Сергей Михеенков - Из штрафников в гвардейцы. Искупившие кровью
Нелюбин рывком встал на колени, перехватил автомат на горячий дырчатый кожух ствола, прыгнул вперед и, что было сил, ударил пулеметчика, целясь под обрез угловатой каски. Бил он не сверху вниз, а сбоку. И почувствовал, что попал. Пулеметчик охнул и отвалился от дымящегося пулемета. Он сделал дело и как будто прилег отдохнуть рядом со своим оружием. Нелюбин продолжал карабкаться по его обмякшему телу и, подобравшись и нащупав его каску, ударил еще раз, теперь уже тыльной стороной приклада, углом железной накладки. Вот тебе, ектыть, за мою роту! На тебе! На! Он крушил врага все новыми и новыми ударами, вкладывая в каждый из них последние силы и злобу.

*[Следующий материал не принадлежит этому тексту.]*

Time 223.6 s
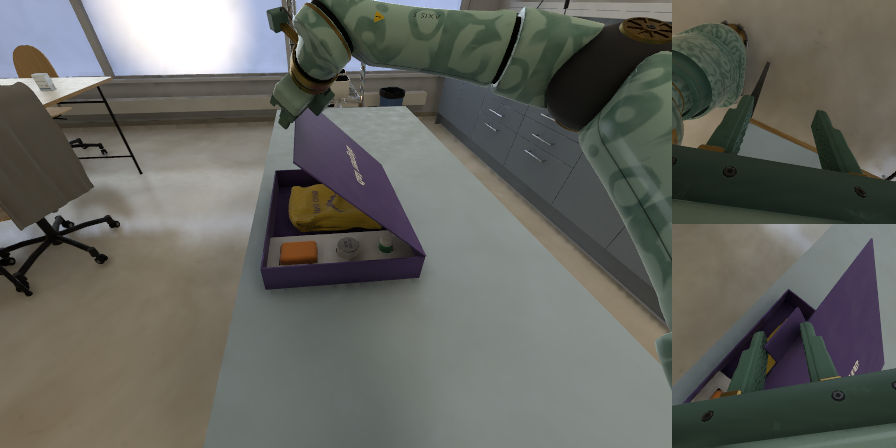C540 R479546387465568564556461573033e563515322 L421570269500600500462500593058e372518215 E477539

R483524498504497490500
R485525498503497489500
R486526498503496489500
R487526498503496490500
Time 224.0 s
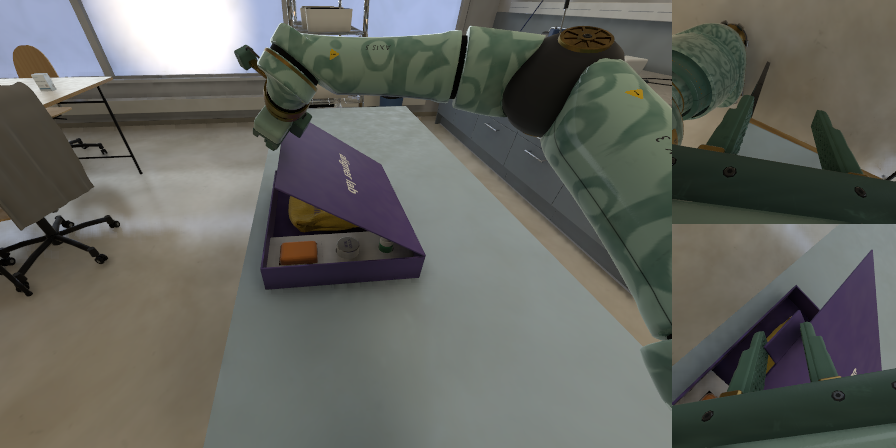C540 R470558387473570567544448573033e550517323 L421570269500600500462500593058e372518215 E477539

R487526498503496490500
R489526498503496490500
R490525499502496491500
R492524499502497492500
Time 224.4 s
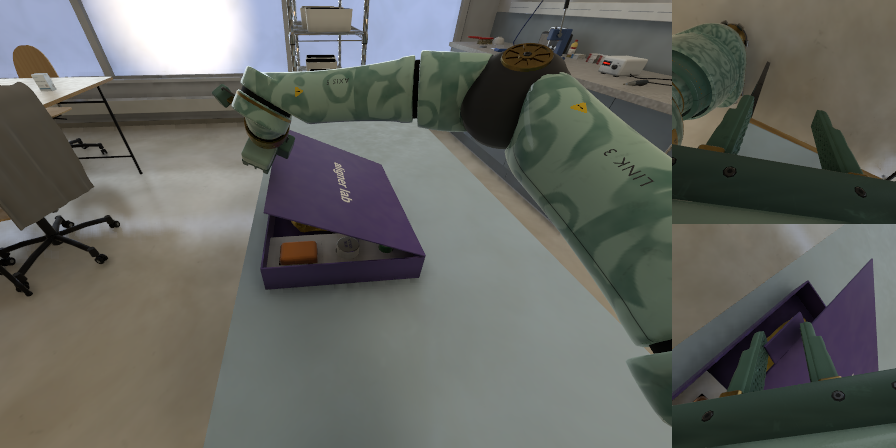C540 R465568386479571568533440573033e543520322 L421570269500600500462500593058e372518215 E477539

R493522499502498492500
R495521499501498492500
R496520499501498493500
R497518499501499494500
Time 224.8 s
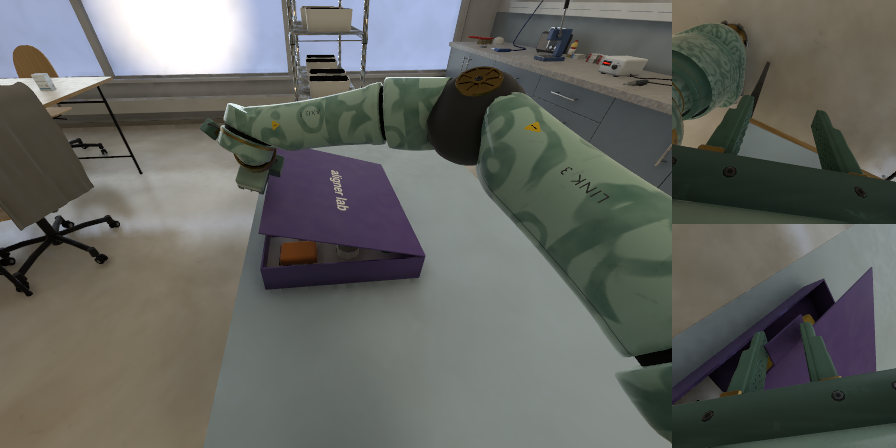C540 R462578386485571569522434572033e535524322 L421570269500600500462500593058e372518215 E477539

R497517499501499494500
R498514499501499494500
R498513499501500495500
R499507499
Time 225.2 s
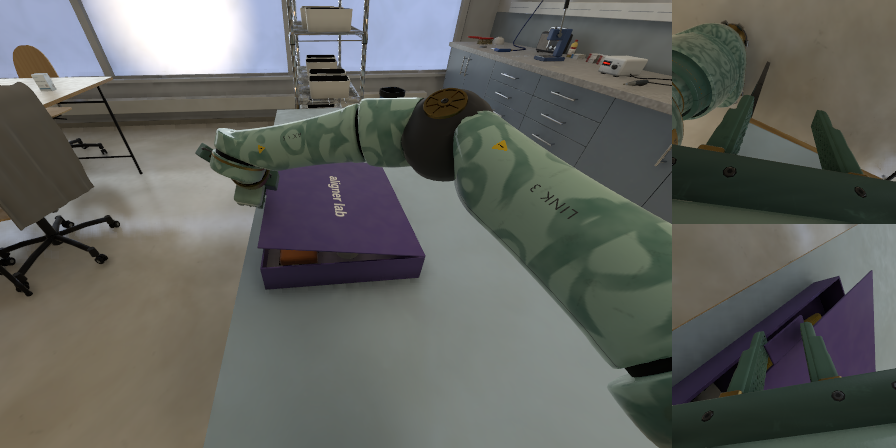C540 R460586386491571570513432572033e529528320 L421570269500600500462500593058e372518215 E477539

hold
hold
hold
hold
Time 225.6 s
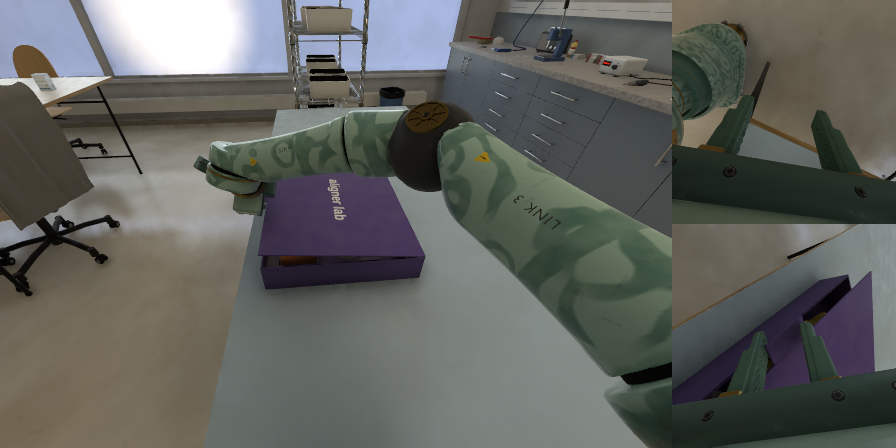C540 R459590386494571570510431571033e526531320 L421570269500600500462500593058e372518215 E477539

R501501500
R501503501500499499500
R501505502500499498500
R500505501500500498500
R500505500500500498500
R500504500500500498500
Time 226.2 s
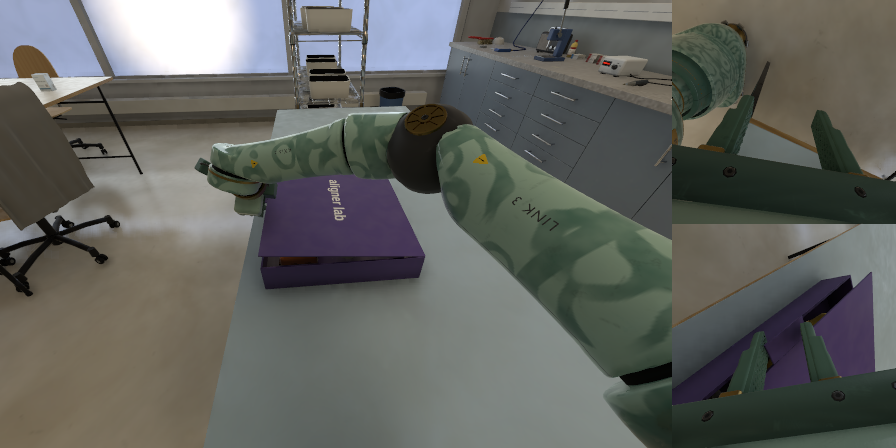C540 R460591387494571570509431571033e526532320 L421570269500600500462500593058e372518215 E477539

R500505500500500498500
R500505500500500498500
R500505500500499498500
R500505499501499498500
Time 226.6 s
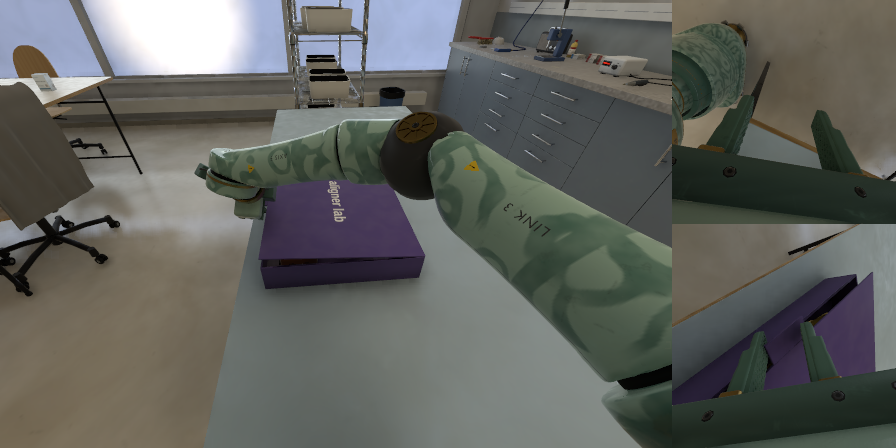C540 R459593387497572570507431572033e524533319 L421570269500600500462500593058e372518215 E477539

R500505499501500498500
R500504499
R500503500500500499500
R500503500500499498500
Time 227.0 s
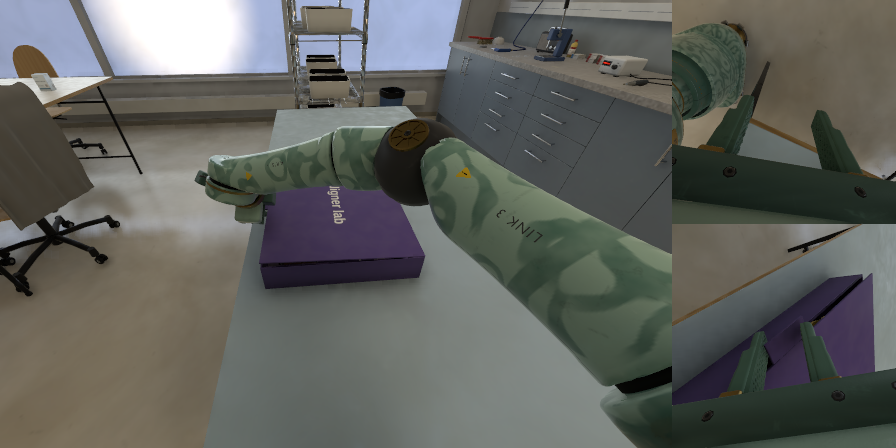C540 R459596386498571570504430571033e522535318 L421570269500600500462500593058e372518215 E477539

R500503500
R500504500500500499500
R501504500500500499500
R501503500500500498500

Рядом карабкался еще кто-то, испуганно, ошалело бормотал бессвязное, отмахиваясь обломком винтовки с расщепленным цевьем.
— Звягин, ты? — вроде бы узнавая голос одного из своих связистов, окликнул Нелюбин.
— Ох, е…, вся бочина горит. Ранен, что ли? — Это был Звягин. — Посмотри-ка, старшой, кишки мои не мотаются?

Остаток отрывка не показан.